Artificial intelligence is not yet ready to take over from humans in hospital lung clinics, according to a new study.
In a victory for flesh and blood, radiologists outperformed AI in identifying lung diseases from chest x-rays.
Researchers in Denmark pitted four commercially available AI tools against a pool of 72 radiologists. They were asked to look for three common lung diseases in more than 2,000 adult chest x-rays taken between 2020 and 2022 at four Danish hospitals.
The patients were aged 72 on average, and about a third of the x-rays showed signs of at least one of the diseases.
Dr Louis Plesner, the lead researcher, said the AI tools “showed moderate to high sensitivity comparable to radiologists” in detecting the diseases. “However, they produced more false-positive results (predicting disease when none was present) than the radiologists, and their performance decreased when multiple findings were present and for smaller targets,” he added. False positives could mean unnecessary further tests, scans and treatments, bringing increased costs, he warned.

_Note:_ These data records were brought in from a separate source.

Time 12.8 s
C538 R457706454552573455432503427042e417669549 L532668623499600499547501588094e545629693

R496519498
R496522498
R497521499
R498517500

The study, published in Radiology, a journal of the Radiological Society of North America, found AI tools picked up between 72 and 91 per cent of cases of airspace disease, a chest x-ray pattern that can be caused by conditions including pneumonia. They picked up between 63 and 90 per cent of pneumothorax, or collapsed lung, and between 62 and 95 per cent of pleural effusion, a build-up of water around the lungs.
But their positive predictive values — how likely it is that a patients with a positive screening test truly has the disease — were much less impressive. For pneumothorax, they ranged between 56 and 86 per cent, compared with 96 per cent for the radiologists, with similar results for pleural effusion.
“AI performed worst at identifying airspace disease, with positive predictive values ranging between 40 and 50 per cent,” Plesner said.
“In this difficult and elderly patient sample, the AI predicted airspace disease where none was present five to six out of ten times. You cannot have an AI system working on its own at that rate.” He said most studies of AI tools tended to evaluate their ability to identify or rule out a single disease, whereas in real life patients often turned up with two or more problems.
“In many prior studies claiming AI superiority over radiologists, the radiologists reviewed only the image without access to the patient’s clinical history and previous imaging studies,” he said. “In everyday practice a radiologist’s interpretation of an imaging exam is a synthesis of these three data points. We speculate that the next generation of AI tools could become significantly more powerful if capable of this synthesis as well, but no such systems exist yet.”
Professor Peter Bannister, a biomedical engineer and chairman of the healthcare panel at the Institution of Engineering and Technology, welcomed the study for evaluating AI in a real-world setting. “While many radiology software tools have claimed high accuracy,” he said, “an important question is how clinicians can detect any incorrect results without having to review every single AI decision and hence undoing the benefit of automating these tasks in the first place.
“This research is one of a number of recent examples that recommend the use of AI on more common cases while at the same time flagging more complex diagnoses that will require expert manual review.
“For AI to be adopted at the scale where it can help healthcare providers such as the NHS, clinical evidence collected in real-world settings is essential.”